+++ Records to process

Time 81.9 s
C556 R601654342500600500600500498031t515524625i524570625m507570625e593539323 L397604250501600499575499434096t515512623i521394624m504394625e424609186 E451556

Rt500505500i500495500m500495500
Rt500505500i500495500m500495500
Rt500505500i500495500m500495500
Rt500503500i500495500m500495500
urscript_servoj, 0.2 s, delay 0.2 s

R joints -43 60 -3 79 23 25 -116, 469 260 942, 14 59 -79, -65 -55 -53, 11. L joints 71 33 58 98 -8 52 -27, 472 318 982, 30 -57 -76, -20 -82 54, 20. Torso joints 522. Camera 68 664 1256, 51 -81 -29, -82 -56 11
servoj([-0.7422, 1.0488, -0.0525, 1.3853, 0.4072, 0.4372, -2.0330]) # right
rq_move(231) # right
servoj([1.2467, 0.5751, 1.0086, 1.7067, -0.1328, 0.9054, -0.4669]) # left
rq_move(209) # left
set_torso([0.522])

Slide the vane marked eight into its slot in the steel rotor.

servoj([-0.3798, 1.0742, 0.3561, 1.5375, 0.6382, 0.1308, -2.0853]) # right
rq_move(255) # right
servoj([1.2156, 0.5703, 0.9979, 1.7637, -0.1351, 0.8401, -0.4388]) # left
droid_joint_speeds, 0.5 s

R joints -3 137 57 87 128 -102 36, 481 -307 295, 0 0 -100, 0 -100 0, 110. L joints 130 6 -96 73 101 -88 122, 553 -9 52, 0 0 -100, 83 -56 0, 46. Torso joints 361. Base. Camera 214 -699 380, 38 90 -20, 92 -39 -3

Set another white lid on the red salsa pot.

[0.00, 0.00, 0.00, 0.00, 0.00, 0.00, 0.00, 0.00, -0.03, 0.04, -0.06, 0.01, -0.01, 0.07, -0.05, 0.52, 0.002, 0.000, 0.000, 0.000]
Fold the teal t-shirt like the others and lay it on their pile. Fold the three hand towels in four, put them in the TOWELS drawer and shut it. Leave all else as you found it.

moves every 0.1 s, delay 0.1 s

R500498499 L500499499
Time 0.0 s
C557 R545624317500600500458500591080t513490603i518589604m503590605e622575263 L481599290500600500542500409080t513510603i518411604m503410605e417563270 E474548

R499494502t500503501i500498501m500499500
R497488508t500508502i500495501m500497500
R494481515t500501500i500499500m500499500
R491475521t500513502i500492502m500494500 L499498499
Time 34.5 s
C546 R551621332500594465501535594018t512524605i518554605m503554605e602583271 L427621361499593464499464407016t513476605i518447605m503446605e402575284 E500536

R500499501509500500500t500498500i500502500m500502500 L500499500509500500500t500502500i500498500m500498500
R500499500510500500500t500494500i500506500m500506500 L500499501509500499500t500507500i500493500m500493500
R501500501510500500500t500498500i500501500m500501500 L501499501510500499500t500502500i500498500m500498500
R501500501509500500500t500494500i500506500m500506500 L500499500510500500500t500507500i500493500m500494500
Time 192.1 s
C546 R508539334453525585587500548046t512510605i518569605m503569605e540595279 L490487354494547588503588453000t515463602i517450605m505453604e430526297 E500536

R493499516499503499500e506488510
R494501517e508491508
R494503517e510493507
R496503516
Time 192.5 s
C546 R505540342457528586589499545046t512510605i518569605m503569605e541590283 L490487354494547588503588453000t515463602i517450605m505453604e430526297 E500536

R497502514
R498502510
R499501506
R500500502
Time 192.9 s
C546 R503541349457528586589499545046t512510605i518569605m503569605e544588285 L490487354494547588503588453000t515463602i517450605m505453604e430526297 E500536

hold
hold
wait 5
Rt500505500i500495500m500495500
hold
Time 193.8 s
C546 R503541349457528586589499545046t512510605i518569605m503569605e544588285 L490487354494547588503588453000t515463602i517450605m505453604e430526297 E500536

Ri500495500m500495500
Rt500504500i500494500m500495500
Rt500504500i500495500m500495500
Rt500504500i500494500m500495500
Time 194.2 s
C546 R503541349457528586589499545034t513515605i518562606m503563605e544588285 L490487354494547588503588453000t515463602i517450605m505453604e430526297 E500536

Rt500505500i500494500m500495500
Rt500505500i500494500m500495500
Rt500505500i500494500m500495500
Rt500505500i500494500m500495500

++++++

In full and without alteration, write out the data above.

Time 81.9 s
C556 R601654342500600500600500498031t515524625i524570625m507570625e593539323 L397604250501600499575499434096t515512623i521394624m504394625e424609186 E451556

Rt500505500i500495500m500495500
Rt500505500i500495500m500495500
Rt500505500i500495500m500495500
Rt500503500i500495500m500495500
urscript_servoj, 0.2 s, delay 0.2 s

R joints -43 60 -3 79 23 25 -116, 469 260 942, 14 59 -79, -65 -55 -53, 11. L joints 71 33 58 98 -8 52 -27, 472 318 982, 30 -57 -76, -20 -82 54, 20. Torso joints 522. Camera 68 664 1256, 51 -81 -29, -82 -56 11
servoj([-0.7422, 1.0488, -0.0525, 1.3853, 0.4072, 0.4372, -2.0330]) # right
rq_move(231) # right
servoj([1.2467, 0.5751, 1.0086, 1.7067, -0.1328, 0.9054, -0.4669]) # left
rq_move(209) # left
set_torso([0.522])

Slide the vane marked eight into its slot in the steel rotor.

servoj([-0.3798, 1.0742, 0.3561, 1.5375, 0.6382, 0.1308, -2.0853]) # right
rq_move(255) # right
servoj([1.2156, 0.5703, 0.9979, 1.7637, -0.1351, 0.8401, -0.4388]) # left
droid_joint_speeds, 0.5 s

R joints -3 137 57 87 128 -102 36, 481 -307 295, 0 0 -100, 0 -100 0, 110. L joints 130 6 -96 73 101 -88 122, 553 -9 52, 0 0 -100, 83 -56 0, 46. Torso joints 361. Base. Camera 214 -699 380, 38 90 -20, 92 -39 -3

Set another white lid on the red salsa pot.

[0.00, 0.00, 0.00, 0.00, 0.00, 0.00, 0.00, 0.00, -0.03, 0.04, -0.06, 0.01, -0.01, 0.07, -0.05, 0.52, 0.002, 0.000, 0.000, 0.000]
Fold the teal t-shirt like the others and lay it on their pile. Fold the three hand towels in four, put them in the TOWELS drawer and shut it. Leave all else as you found it.

moves every 0.1 s, delay 0.1 s

R500498499 L500499499
Time 0.0 s
C557 R545624317500600500458500591080t513490603i518589604m503590605e622575263 L481599290500600500542500409080t513510603i518411604m503410605e417563270 E474548

R499494502t500503501i500498501m500499500
R497488508t500508502i500495501m500497500
R494481515t500501500i500499500m500499500
R491475521t500513502i500492502m500494500 L499498499
Time 34.5 s
C546 R551621332500594465501535594018t512524605i518554605m503554605e602583271 L427621361499593464499464407016t513476605i518447605m503446605e402575284 E500536

R500499501509500500500t500498500i500502500m500502500 L500499500509500500500t500502500i500498500m500498500
R500499500510500500500t500494500i500506500m500506500 L500499501509500499500t500507500i500493500m500493500
R501500501510500500500t500498500i500501500m500501500 L501499501510500499500t500502500i500498500m500498500
R501500501509500500500t500494500i500506500m500506500 L500499500510500500500t500507500i500493500m500494500
Time 192.1 s
C546 R508539334453525585587500548046t512510605i518569605m503569605e540595279 L490487354494547588503588453000t515463602i517450605m505453604e430526297 E500536

R493499516499503499500e506488510
R494501517e508491508
R494503517e510493507
R496503516
Time 192.5 s
C546 R505540342457528586589499545046t512510605i518569605m503569605e541590283 L490487354494547588503588453000t515463602i517450605m505453604e430526297 E500536

R497502514
R498502510
R499501506
R500500502
Time 192.9 s
C546 R503541349457528586589499545046t512510605i518569605m503569605e544588285 L490487354494547588503588453000t515463602i517450605m505453604e430526297 E500536

hold
hold
wait 5
Rt500505500i500495500m500495500
hold
Time 193.8 s
C546 R503541349457528586589499545046t512510605i518569605m503569605e544588285 L490487354494547588503588453000t515463602i517450605m505453604e430526297 E500536

Ri500495500m500495500
Rt500504500i500494500m500495500
Rt500504500i500495500m500495500
Rt500504500i500494500m500495500
Time 194.2 s
C546 R503541349457528586589499545034t513515605i518562606m503563605e544588285 L490487354494547588503588453000t515463602i517450605m505453604e430526297 E500536

Rt500505500i500494500m500495500
Rt500505500i500494500m500495500
Rt500505500i500494500m500495500
Rt500505500i500494500m500495500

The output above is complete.